It is worth noting that with the exception of MED, most regionally and globally averaged average heatwave intensity trends (Fig. 4c) are not significant from 1950 onwards. This is consistent with the lack of trends in average heatwave intensity discussed above. Moreover, exceptional changes in extreme temperatures over MED have been outlined in previous studies3,27,30,31. Further, globally averaged trends in heatwave frequency, duration and cumulative heat are always significant until trends commence in 2000 or slightly later (Figs. 3c, d, 4d), since the influence of variability is averaged out over larger spatial scales.
By employing a consistent heatwave measurement framework, our study presents the first comprehensive global and regional analysis of observed heatwave changes. Our findings demonstrate the concerning rate of heatwave increases since the mid-twentieth century. Moreover, trend magnitudes are not globally uniform, and are highest over regions known to experience disproportionately more adverse impacts of climate change5,9. While mainly significantly increasing trends since 1950 are evident for heatwave frequency, duration and cumulative heat, they are not monotonic. This study highlights that changes in heatwaves are not only increasing but accelerating in the presence of anthropogenic climate change. However, heatwaves are quite sensitive to internal climate variability20,23, and regional trends shorter than a few decades are generally not reliable, even if the shorter period assessed includes the most recent acceleration of overall global warming22. Our study therefore recommends a period of at least 3−4 decades to robustly assess changes in heatwaves, which is considerably longer than that proposed for average temperature trends21,32.

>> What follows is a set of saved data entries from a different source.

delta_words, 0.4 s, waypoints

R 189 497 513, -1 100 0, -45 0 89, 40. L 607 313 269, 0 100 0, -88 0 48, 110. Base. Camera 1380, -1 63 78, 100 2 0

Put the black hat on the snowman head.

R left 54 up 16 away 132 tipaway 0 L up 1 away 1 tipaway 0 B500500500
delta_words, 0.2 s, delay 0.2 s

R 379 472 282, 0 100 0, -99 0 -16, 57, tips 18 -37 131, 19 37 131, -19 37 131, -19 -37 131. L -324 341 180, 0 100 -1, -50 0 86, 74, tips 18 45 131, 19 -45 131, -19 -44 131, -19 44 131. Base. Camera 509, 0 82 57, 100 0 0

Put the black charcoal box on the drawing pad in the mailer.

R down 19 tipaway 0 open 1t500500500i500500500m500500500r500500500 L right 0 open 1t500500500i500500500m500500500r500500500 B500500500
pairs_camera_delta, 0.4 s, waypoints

The cumulative heat—or the extra heat experienced during heatwaves—has markedly increased both globally (Fig. 1h) and regionally (Table 1, Fig. 4b, d). We demonstrate this is largely driven by increases in the overall number of heatwave days, although over some regions slight increases in average intensity also contribute. Attempts to provide a measure of accumulated heat have been suggested previously19, yet ours is the first to do so at both regional and global scales for the historical record. Moreover, our measure is likely more suitable for a range of impacts, instead of just one sector19. Common metrics of heatwave intensity1,13,27,32,33—especially those in the climate community—either focus on a single day and therefore do not represent overall intensity changes or are hindered by averaging over a larger sample size. We therefore advocate that measures of heatwave intensity assess the extra heat generated by heatwaves, such as the metric proposed in this study.

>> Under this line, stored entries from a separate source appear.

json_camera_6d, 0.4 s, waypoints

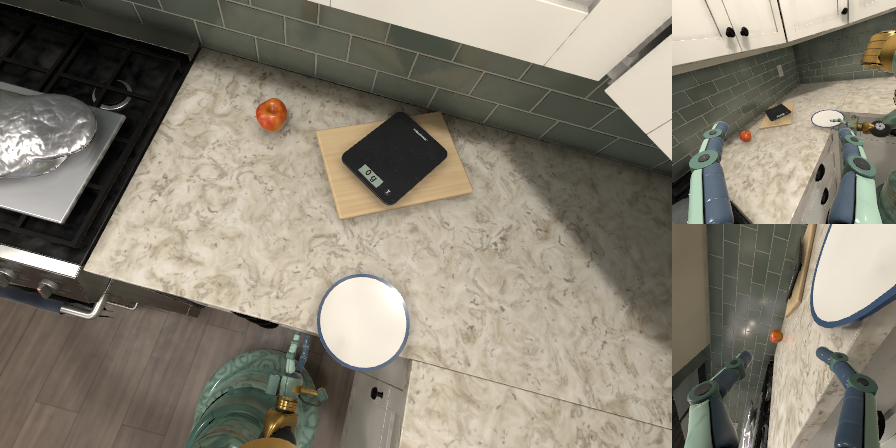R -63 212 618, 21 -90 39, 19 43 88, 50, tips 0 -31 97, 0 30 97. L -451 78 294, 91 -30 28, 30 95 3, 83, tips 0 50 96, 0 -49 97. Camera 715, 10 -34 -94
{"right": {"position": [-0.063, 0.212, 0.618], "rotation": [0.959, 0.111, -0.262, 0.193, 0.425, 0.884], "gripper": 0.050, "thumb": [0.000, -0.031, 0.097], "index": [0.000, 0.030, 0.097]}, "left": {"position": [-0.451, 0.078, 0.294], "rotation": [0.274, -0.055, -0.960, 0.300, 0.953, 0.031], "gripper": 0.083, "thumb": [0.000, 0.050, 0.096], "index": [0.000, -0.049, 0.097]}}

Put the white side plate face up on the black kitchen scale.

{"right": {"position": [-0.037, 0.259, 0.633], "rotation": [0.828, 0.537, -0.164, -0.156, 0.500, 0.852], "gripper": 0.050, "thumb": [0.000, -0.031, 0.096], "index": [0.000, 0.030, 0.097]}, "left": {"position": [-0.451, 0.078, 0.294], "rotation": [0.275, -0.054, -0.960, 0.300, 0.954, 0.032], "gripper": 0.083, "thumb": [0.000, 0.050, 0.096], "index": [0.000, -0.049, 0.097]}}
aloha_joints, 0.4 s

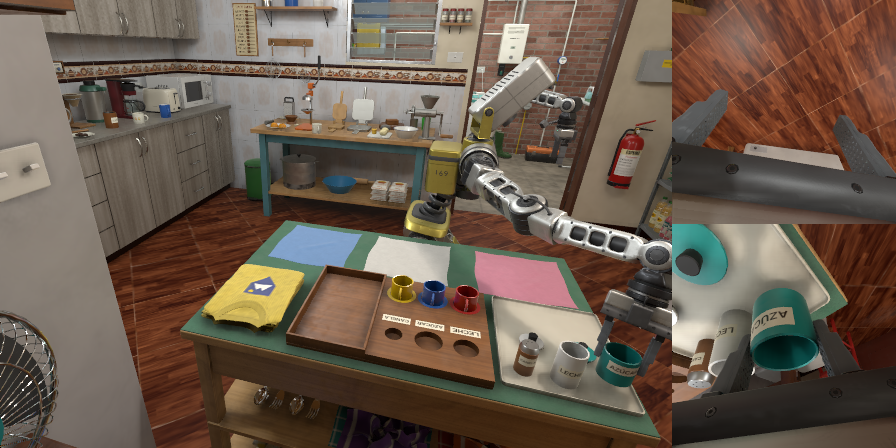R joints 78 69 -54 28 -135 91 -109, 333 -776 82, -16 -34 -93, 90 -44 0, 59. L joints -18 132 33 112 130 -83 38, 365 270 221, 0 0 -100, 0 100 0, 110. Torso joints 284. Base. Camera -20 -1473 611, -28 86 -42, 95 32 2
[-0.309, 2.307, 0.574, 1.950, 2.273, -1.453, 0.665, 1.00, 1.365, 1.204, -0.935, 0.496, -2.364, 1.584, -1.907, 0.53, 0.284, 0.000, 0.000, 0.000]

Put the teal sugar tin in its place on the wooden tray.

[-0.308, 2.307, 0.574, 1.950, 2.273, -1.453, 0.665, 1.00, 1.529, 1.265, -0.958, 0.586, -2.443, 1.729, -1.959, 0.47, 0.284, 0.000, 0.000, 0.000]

The results of our study have important implications for all systems affected by chronic heat exposure. This is because the appropriate management and adaptation of these systems is influenced by the separate components that drive the overall change. For example, longer, slightly warmer heatwaves may require different management strategies across various sectors such as public health2,10 and energy supply8 than shorter and more intense events despite a similar change in cumulative intensity. However, more research is required on this topic. Future research should also investigate how changes in the decomposition of cumulative heat—as well as overall changes—filters down to impacts, as well as scrutinizing further acceleration in heatwave trends under increased anthropogenic climate change.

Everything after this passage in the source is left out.